Dans un balado technologique du «New York Times», on a récemment demandé à Justin Trudeau si la loi canadienne devait être élargie pour englober l’intelligence artificielle — et forcer ces entreprises à payer pour leur utilisation des contenus canadiens de nouvelles. Le premier ministre a éludé la question, se contentant de dire qu’il incombait aux plateformes elles-mêmes d’agir de manière responsable.

«Ce que je veux, ce n’est pas que le gouvernement légifère sur ce que les plateformes doivent faire ou ne pas faire, car cela mènerait au désastre. Nous savons tous à quel point les gouvernements finissent par travailler lentement», a-t-il déclaré dans le balado «Hard Fork».

«Mais pouvons-nous faire peser de plus en plus sur les plateformes la responsabilité du leadership et de la responsabilité qui va avec — autour du journalisme, autour de la protection de la liberté d’expression, mais aussi de la protection contre les discours haineux? Pouvons-nous trouver ces équilibres?»
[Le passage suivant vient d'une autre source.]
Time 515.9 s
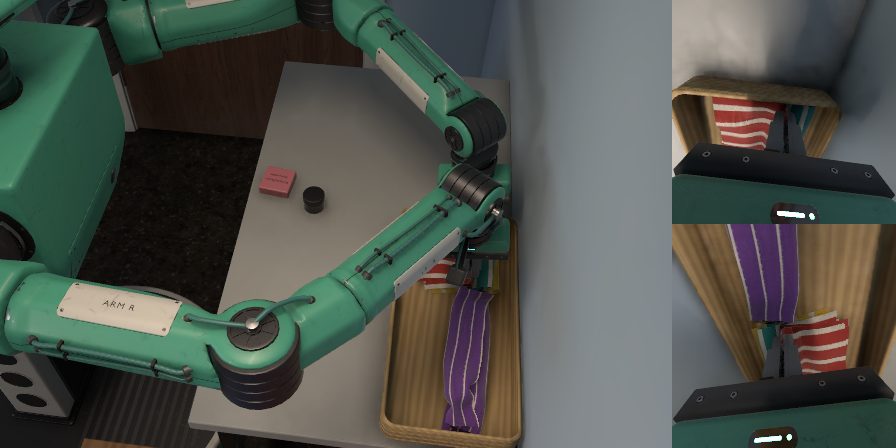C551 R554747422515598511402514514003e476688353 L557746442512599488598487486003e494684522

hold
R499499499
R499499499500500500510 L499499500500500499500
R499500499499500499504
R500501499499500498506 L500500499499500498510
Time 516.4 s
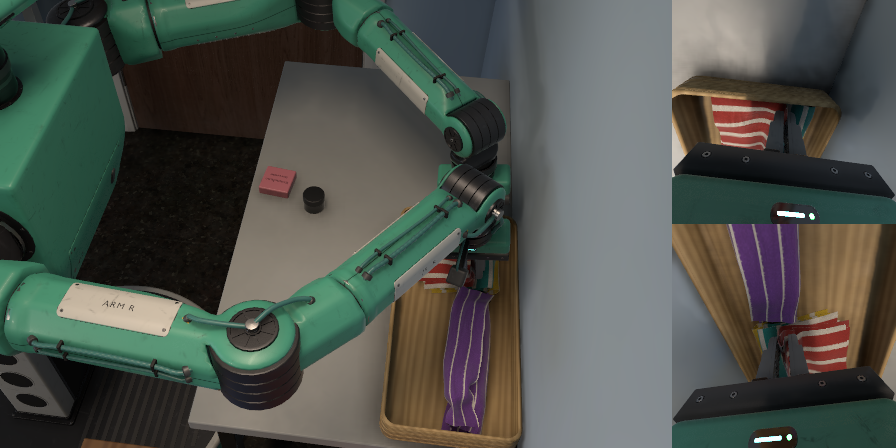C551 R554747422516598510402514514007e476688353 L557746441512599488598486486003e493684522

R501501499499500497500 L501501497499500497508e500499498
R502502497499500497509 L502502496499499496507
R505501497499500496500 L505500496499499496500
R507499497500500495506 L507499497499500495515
En plus de la Loi sur les nouvelles en ligne et de la Loi sur la diffusion continue en ligne, qui impose de nouvelles exigences aux géants de ces plateformes, le gouvernement Trudeau a également proposé l’adoption d’une loi qui permettrait de réglementer — et sanctionner — les entreprises pour leur approche en matière de sécurité en ligne. Ce projet de loi est toujours à l’étude au Parlement.
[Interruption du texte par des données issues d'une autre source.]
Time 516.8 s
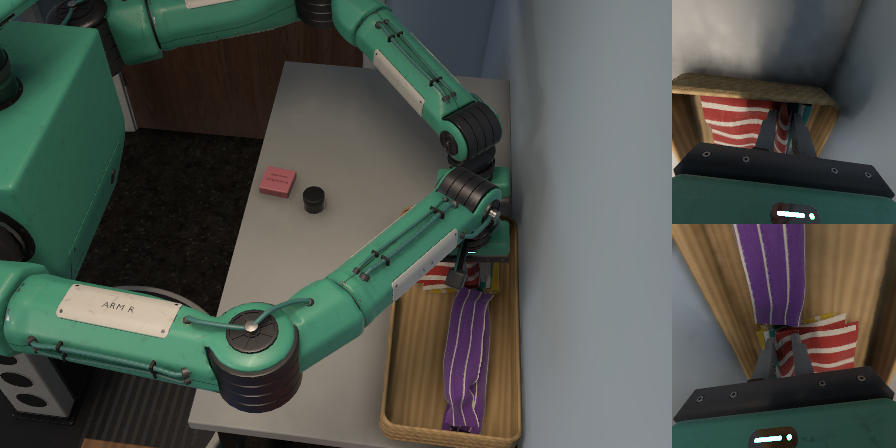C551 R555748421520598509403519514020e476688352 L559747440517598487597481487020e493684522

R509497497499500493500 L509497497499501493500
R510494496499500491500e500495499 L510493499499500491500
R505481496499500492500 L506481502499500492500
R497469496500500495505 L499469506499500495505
La Loi sur les nouvelles en ligne stipule qu’une plateforme est visée si elle partage des informations ou les réutilise sur sa plateforme en ligne, tout en répondant à d’autres critères. Le ministère du Patrimoine a déjà déclaré que cette loi ne s’appliquerait qu’à deux entreprises: Google et Meta.

Or, Google devrait bénéficier d’une exemption depuis qu’elle a accepté de verser aux médias d’information canadiens 100 millions $ par année, indexés sur l’inflation.

Meta, de son côté, a choisi de bloquer, pour ses utilisateurs canadiens, les liens vers les médias d’information sur ses plateformes Instagram et Facebook afin de se conformer à la loi. «Notre société se conforme à la loi sur les nouvelles en ligne», a soutenu un porte-parole de Meta dans une déclaration écrite.

«Au Canada, Meta AI s’appuie sur des sources sur le Web qui ne sont pas limitées par cette législation pour répondre aux questions et fournit des sources pour ces résultats auprès de nos moteurs de recherche partenaires.»